## 35.3 Descent for modules

Let $R \to A$ be a ring map. By Simplicial, Example 14.5.5 this gives rise to a cosimplicial $R$-algebra

$\xymatrix{ A \ar@<1ex>[r] \ar@<-1ex>[r] & A \otimes _ R A \ar@<0ex>[l] \ar@<2ex>[r] \ar@<0ex>[r] \ar@<-2ex>[r] & A \otimes _ R A \otimes _ R A \ar@<1ex>[l] \ar@<-1ex>[l] }$

Let us denote this $(A/R)_\bullet$ so that $(A/R)_ n$ is the $(n + 1)$-fold tensor product of $A$ over $R$. Given a map $\varphi : [n] \to [m]$ the $R$-algebra map $(A/R)_\bullet (\varphi )$ is the map

$a_0 \otimes \ldots \otimes a_ n \longmapsto \prod \nolimits _{\varphi (i) = 0} a_ i \otimes \prod \nolimits _{\varphi (i) = 1} a_ i \otimes \ldots \otimes \prod \nolimits _{\varphi (i) = m} a_ i$

where we use the convention that the empty product is $1$. Thus the first few maps, notation as in Simplicial, Section 14.5, are

$\begin{matrix} \delta ^1_0 & : & a_0 & \mapsto & 1 \otimes a_0 \\ \delta ^1_1 & : & a_0 & \mapsto & a_0 \otimes 1 \\ \sigma ^0_0 & : & a_0 \otimes a_1 & \mapsto & a_0a_1 \\ \delta ^2_0 & : & a_0 \otimes a_1 & \mapsto & 1 \otimes a_0 \otimes a_1 \\ \delta ^2_1 & : & a_0 \otimes a_1 & \mapsto & a_0 \otimes 1 \otimes a_1 \\ \delta ^2_2 & : & a_0 \otimes a_1 & \mapsto & a_0 \otimes a_1 \otimes 1 \\ \sigma ^1_0 & : & a_0 \otimes a_1 \otimes a_2 & \mapsto & a_0a_1 \otimes a_2 \\ \sigma ^1_1 & : & a_0 \otimes a_1 \otimes a_2 & \mapsto & a_0 \otimes a_1a_2 \end{matrix}$

and so on.

An $R$-module $M$ gives rise to a cosimplicial $(A/R)_\bullet$-module $(A/R)_\bullet \otimes _ R M$. In other words $M_ n = (A/R)_ n \otimes _ R M$ and using the $R$-algebra maps $(A/R)_ n \to (A/R)_ m$ to define the corresponding maps on $M \otimes _ R (A/R)_\bullet$.

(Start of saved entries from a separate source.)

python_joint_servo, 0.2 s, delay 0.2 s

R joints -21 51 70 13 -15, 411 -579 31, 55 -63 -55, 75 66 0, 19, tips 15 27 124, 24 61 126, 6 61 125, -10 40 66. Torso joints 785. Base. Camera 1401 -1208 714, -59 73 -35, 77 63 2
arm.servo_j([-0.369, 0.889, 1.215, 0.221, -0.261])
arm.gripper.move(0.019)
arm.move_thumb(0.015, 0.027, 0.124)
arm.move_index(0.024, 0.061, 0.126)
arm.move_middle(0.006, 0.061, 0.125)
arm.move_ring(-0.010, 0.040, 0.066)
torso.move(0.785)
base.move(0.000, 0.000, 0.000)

The analogue to a descent datum for quasi-coherent sheaves in the setting of modules is the following.

Definition 35.3.1. Let $R \to A$ be a ring map.

1. A descent datum $(N, \varphi )$ for modules with respect to $R \to A$ is given by an $A$-module $N$ and an isomorphism of $A \otimes _ R A$-modules

$\varphi : N \otimes _ R A \to A \otimes _ R N$

such that the cocycle condition holds: the diagram of $A \otimes _ R A \otimes _ R A$-module maps

$\xymatrix{ N \otimes _ R A \otimes _ R A \ar[rr]_{\varphi _{02}} \ar[rd]_{\varphi _{01}} & & A \otimes _ R A \otimes _ R N \\ & A \otimes _ R N \otimes _ R A \ar[ru]_{\varphi _{12}} & }$

commutes (see below for notation).

2. A morphism $(N, \varphi ) \to (N', \varphi ')$ of descent data is a morphism of $A$-modules $\psi : N \to N'$ such that the diagram

$\xymatrix{ N \otimes _ R A \ar[r]_\varphi \ar[d]_{\psi \otimes \text{id}_ A} & A \otimes _ R N \ar[d]^{\text{id}_ A \otimes \psi } \\ N' \otimes _ R A \ar[r]^{\varphi '} & A \otimes _ R N' }$

is commutative.

In the definition we use the notation that $\varphi _{01} = \varphi \otimes \text{id}_ A$, $\varphi _{12} = \text{id}_ A \otimes \varphi$, and $\varphi _{02}(n \otimes 1 \otimes 1) = \sum a_ i \otimes 1 \otimes n_ i$ if $\varphi (n \otimes 1) = \sum a_ i \otimes n_ i$. All three are $A \otimes _ R A \otimes _ R A$-module homomorphisms. Equivalently we have

$\varphi _{ij} = \varphi \otimes _{(A/R)_1, \ (A/R)_\bullet (\tau ^2_{ij})} (A/R)_2$

where $\tau ^2_{ij} : [1] \to [2]$ is the map $0 \mapsto i$, $1 \mapsto j$. Namely, $(A/R)_{\bullet }(\tau ^2_{02})(a_0 \otimes a_1) = a_0 \otimes 1 \otimes a_1$, and similarly for the others1.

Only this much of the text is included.